A recent study by Emmi Tikkanen (Senior Data Scientist, Nightingale Health) provides new information of joint effects of genes and lifestyle on cardiovascular disease risk. In this article we look at how biobank data has played a crucial role in making this study possible.
Ask most people about their genes and the response you typically get is a mixture of curiosity and uneasy apprehension. For many, there is a genuine fear associated with finding out about their personal genetics. A prevailing and widely held misconception is that because your genes are broadly static and fixed, so is your long-term health (especially if you have an increased genetic risk for a certain type of disease). When diagnosed with a genetic predisposition that indicates an increased risk of developing heart disease for example, it’s not uncommon for patients to assume that their disease is a forgone conclusion – that they’ll develop heart disease quickly and very little can be done prevent it from progressing.
The truth however, is more complex because lifestyle factors also have a strong impact on disease risk. Emmi Tikkanen’s groundbreaking study (published in the American Heart Association journal, Circulation) has provoked discussion among public health researchers with its findings. One of the largest observational studies on fitness and heart disease to date, its results demonstrate similar benefits of exercise for people with a high genetic risk for cardiovascular disease than for those without genetic burden. Using genetic risk scoring, the investigation found consistent inverse associations between cardiovascular disease risk and exercise in all genetic risk levels, suggesting that an elevated genetic risk can potentially be compensated for by exercise. Whilst these outcomes can’t be used to make causal connections, or provide a prescribed course of exercise, they could be taken into account in future medical guidelines, especially if genetic risk scores will be incorporated into clinical practice (see: Knowles and Ashley, PLOS Med. 2018). They also have a powerful take-home message – higher levels of physical activity and fitness may lower your risk of cardiovascular events, regardless of personal genetics.

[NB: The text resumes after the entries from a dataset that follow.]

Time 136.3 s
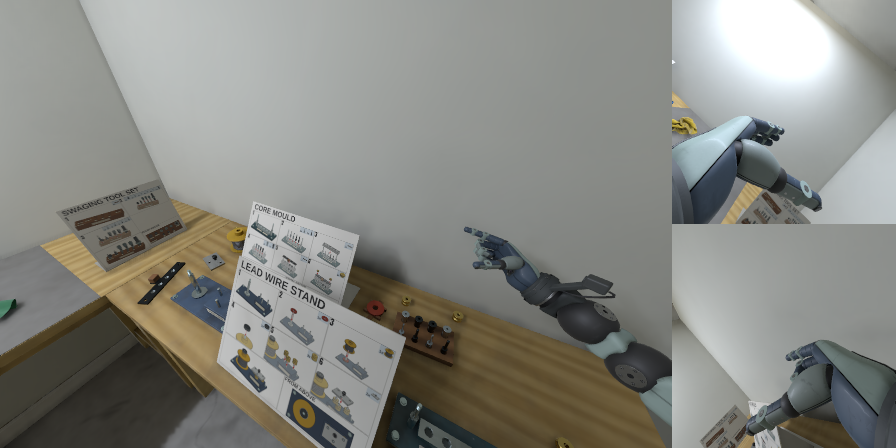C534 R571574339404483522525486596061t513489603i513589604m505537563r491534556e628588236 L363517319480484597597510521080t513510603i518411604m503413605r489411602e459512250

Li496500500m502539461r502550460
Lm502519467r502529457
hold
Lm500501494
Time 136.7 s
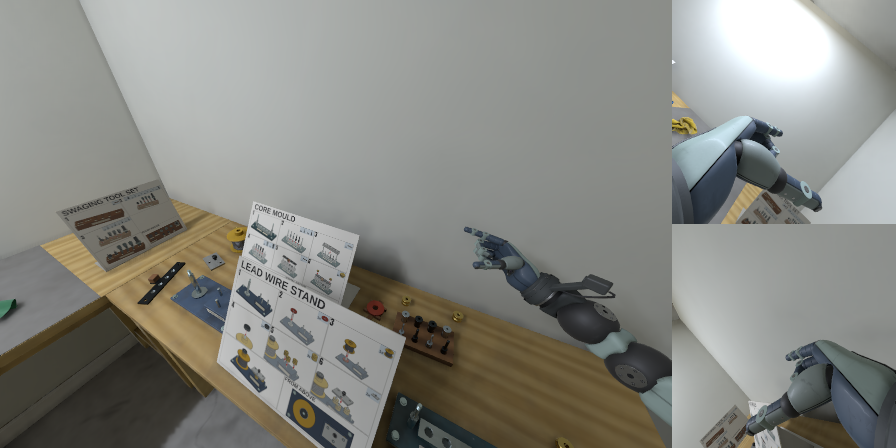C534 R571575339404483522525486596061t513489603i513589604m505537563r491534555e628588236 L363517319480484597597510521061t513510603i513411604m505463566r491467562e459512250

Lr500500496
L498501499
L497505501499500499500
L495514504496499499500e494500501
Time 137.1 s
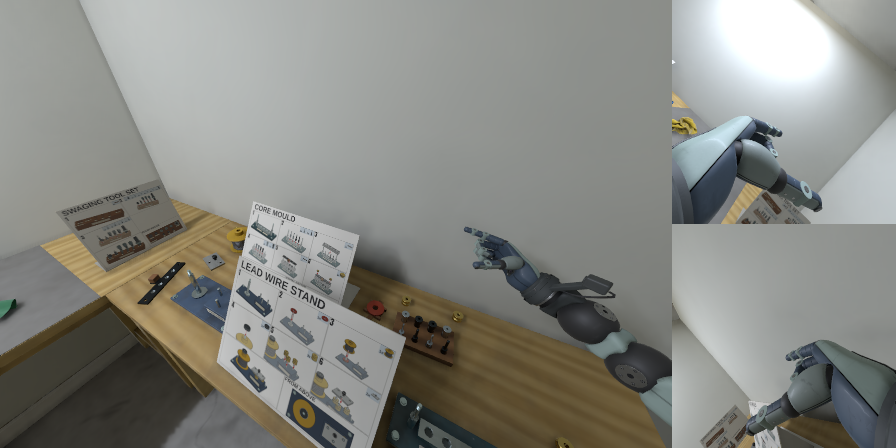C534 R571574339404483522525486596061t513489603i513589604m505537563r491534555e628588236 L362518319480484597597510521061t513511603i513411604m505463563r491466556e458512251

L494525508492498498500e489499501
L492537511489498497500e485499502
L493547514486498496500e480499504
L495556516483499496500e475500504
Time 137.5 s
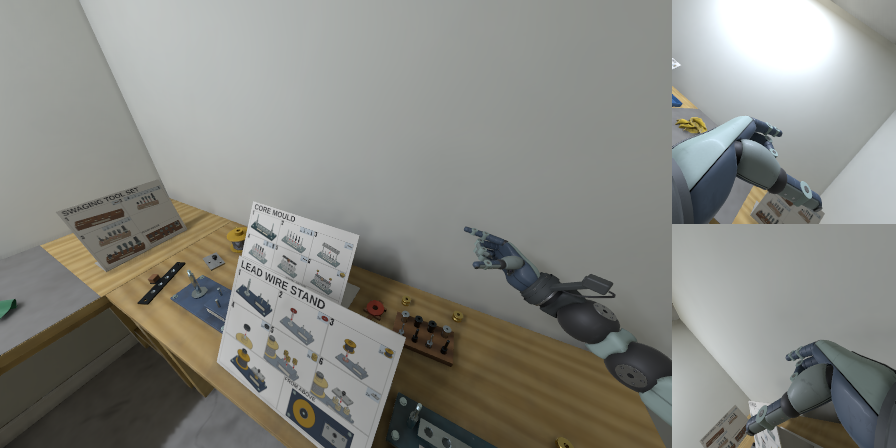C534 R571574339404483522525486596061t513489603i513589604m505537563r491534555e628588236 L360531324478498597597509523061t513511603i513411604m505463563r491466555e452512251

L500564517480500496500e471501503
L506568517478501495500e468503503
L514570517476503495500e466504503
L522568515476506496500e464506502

In the study, between 2006 to 2010 approximately half a million individuals aged 40-69 years old were tracked for levels of activity and fitness through self-reported questionnaires, accelerometer, grip strength measurements and fitness tests (cycle ergometry). Linking this data to electronic health records enabled researchers to study associations between these measurements and cardiovascular disease events that occurred during the 6-year follow-up. Until very recently, it would had been extremely difficult to carry out an observational study on this scale due to small sample sizes, inaccurate measurements and issues with harmonizing the data across cohorts. The use of biobank data was instrumental in overcoming these limitations as fitness and physical activity was measured in the same way for the participants involved. All the individuals in the study were from UK Biobank (a longitudinal cohort study based in the United Kingdom), which also has genetic data for most of the study participants available, enabling acquirement of genetic risk scores for coronary heart disease risk and atrial fibrillation. As very little is known about the modifying effects of exercise on cardiovascular disease risk among individuals with an increase genetic disease risk, these findings pave the way for future research that could evaluate the effects of different types of exercise on clinical cardiovascular outcomes – leading to the development of new intervention and prevention strategies.
Emmi’s work contributes towards Nightingale’s approach to solving the burden of chronic diseases. Her projects include developing effective risk screening tools, allowing for better detection of high-risk individuals. “In my previous research, I have mostly focused on genetic risk, but I think there is now a great potential to improve risk models by combining genomics and metabolomics. I think that they can provide complementary information; for example, genomics can be used for initial risk categorization and metabolomics to tract the effectiveness of lifestyle and drug interventions,” says Emmi. As the findings of this study shows, lifestyle interventions (such as exercise regimes) offer individuals an opportunity to reduce their disease risk. “Individuals can be motivated to take proactive steps to improve their health if they can track the effectiveness of interventions.” Emmi’s research involves analyzing data from international biobanks (for example, she is currently working with data from Finland’s largest National biobank, THL Biobank), to explore risk prediction and the effectiveness of interventions.
With biobank data, it is now possible to obtain high-quality health information faster and use it to make powerful clinical discoveries. In the future, biobank data will make more studies like this one possible, accelerating novel findings and the development of personalized health treatments.
Further reading on genetic risk scoring: Ripatti et al. Lancet. 2010, Tikkanen et al. Arterioscler Thromb Vasc Biol. 2013, Ganna et al. Arterioscler Thromb Vasc Biol. 2013, Abraham et al. Eur Heart J.2016, Khera et al. bioRxiv. 2017, and Inouye et al. bioRxiv. 2018.